Veeve's marketing ambitions were limited not by capability or intent, but by tight coupling between content, booking, and revenue systems.
Every campaign carried operational risk. This case looks at how architectural separation enabled marketing to reach market with speed.
Background
Veeve is a premium short-term rental operator specializing in luxury homes across London, Paris and Los Angels. Operating in a highly competitive, digitally driven hospitality market, the website plays a mission-critical role—not just in brand perception, but in demand generation, campaign execution, and conversion.
By 2018, while Veeve's core business remained strong, the digital layer supporting it had become a bottleneck.
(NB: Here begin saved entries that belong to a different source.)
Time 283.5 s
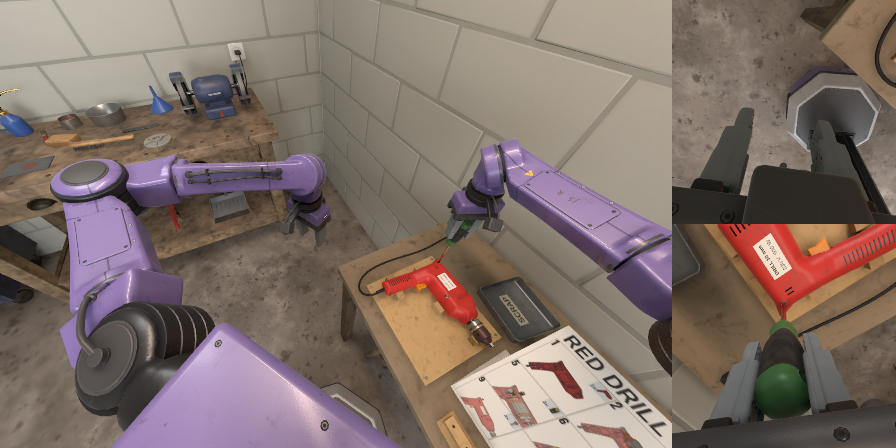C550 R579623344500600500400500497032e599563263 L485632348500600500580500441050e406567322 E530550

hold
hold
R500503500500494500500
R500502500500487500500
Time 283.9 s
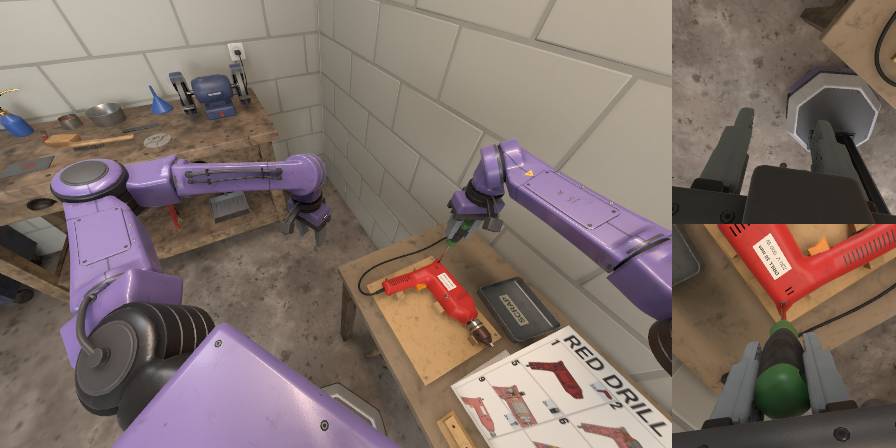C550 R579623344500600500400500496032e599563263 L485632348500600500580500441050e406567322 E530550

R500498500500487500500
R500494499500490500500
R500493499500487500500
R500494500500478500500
Marketing execution was slow, website publishing required cross-team coordination, and campaign velocity lagged behind market opportunity.
I was engaged to help Veeve move from a tech-dependent publishing model to a marketing-owned digital operating system and to ensure no disruptions to ongoing bookings, integrations or operations.
The Strategic Challenge
The website needed modern look but the problemat the core was not aesthetics. It was organizational friction. Veeve faced several compounding issues:
Launching a simple landing page could take up to three months
Content changes required coordination across marketing, creative, and technology teams
Core booking logic and third‑party integrations had to remain live and untouched
The existing site needed to stay fully operational during transformation
Marketing ambition outpaced the system’s ability to execute
In a performance‑driven hospitality market, these delays had real revenue implications. Every dependency slowed campaign response, experimentation, and optimization.
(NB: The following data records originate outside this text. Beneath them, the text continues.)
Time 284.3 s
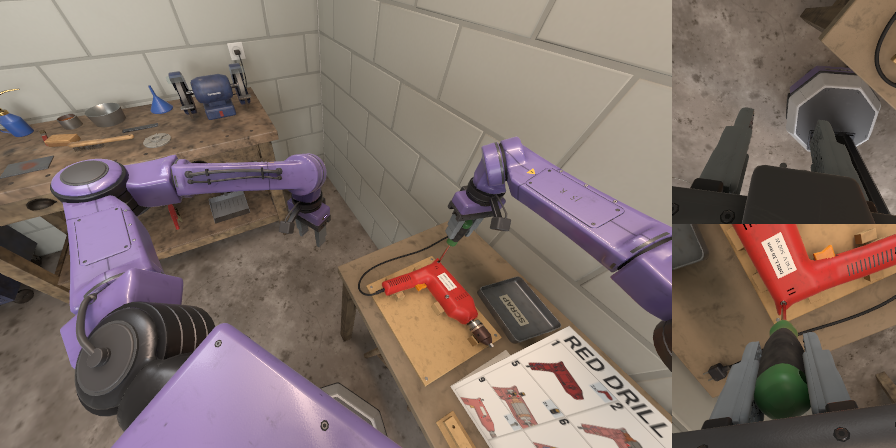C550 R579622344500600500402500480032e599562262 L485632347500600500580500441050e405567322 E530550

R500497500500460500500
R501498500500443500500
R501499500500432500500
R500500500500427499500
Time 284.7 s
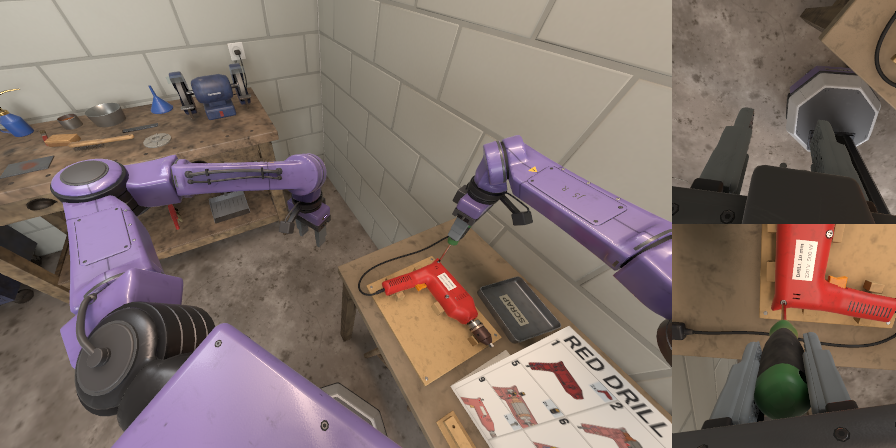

The leadership mandate was clear: Marketing needed autonomy without compromising performance, stability, or scale.
Design Framing
From: Website Redesign
Speed up content and UI refresh through IT team or vendors
To: Marketing Control
How might we give the marketing team full, safe control over content and campaigns while preserving complex booking, data, and integration logic underneath?
This shifted the goal from publishing content faster to redesigning how growth teams operate.
The Approach
01. Decoupling Growth from Core Transactions
The first strategic move was architectural separation:
Core booking engines and third‑party APIs were preserved and isolated
A new CMS‑driven presentation layer was built around them
Marketing‑owned pages could evolve independently of transactional logic
This ensured innovation at the edge without risk at the core.
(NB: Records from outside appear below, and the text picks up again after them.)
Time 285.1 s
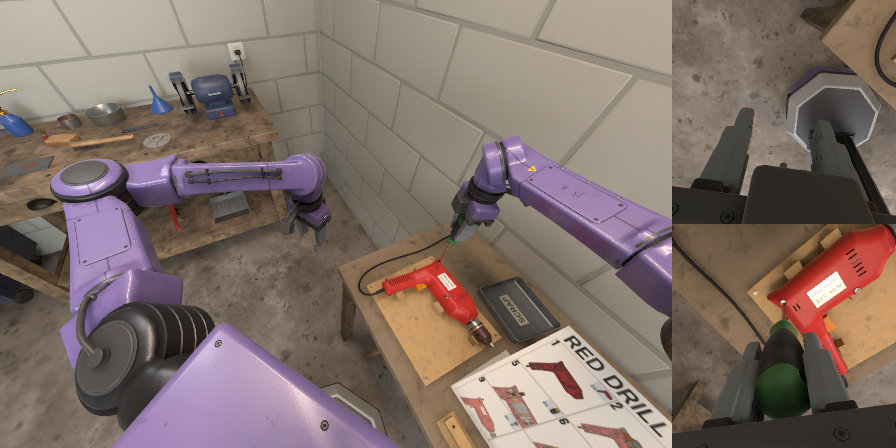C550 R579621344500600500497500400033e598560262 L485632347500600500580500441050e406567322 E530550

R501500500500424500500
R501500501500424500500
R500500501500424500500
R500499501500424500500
02. CMS as a Marketing Enablement System
The CMS was designed not for developers, but for marketers:
Intuitive page builders with drag‑and‑drop flexibility
Reusable components aligned to campaign needs
Consistent brand and UX guardrails baked in
Multi‑device responsiveness handled by the system, not the user
Publishing shifted from a technical process to a campaign workflow.
03. Parallel Development Without Business Disruption
To protect live revenue:
Dedicated staging and mirror environments replicated the production stack
Version control and API‑level access enabled independent development and testing
Migration occurred only after full parity, thorough testing and performance validation
This allowed the business to continue uninterrupted while transformation progressed.
04. Operating in a Fully Remote, Multi-Team Model
The programme was delivered remotely over ~7 months, coordinating:
Marketing, business, and technology stakeholders at Veeve
UX, CMS, and engineering specialists
External APIs and platform dependencies
Clear governance structures, tooling, and cadence ensured momentum without misalignment.
Resulting Impact
Veeve successfully migrated its entire website, including all legacy functionality, into a modern CMS-driven architecture
Marketing gained full autonomy over page creation, editing, and publishing
Campaign rollout timelines dropped from weeks/months to days
Site performance improved despite increased complexity
The platform became scalable for future growth and experimentation
Most importantly, Veeve’s marketing team moved from execution dependency to execution ownership.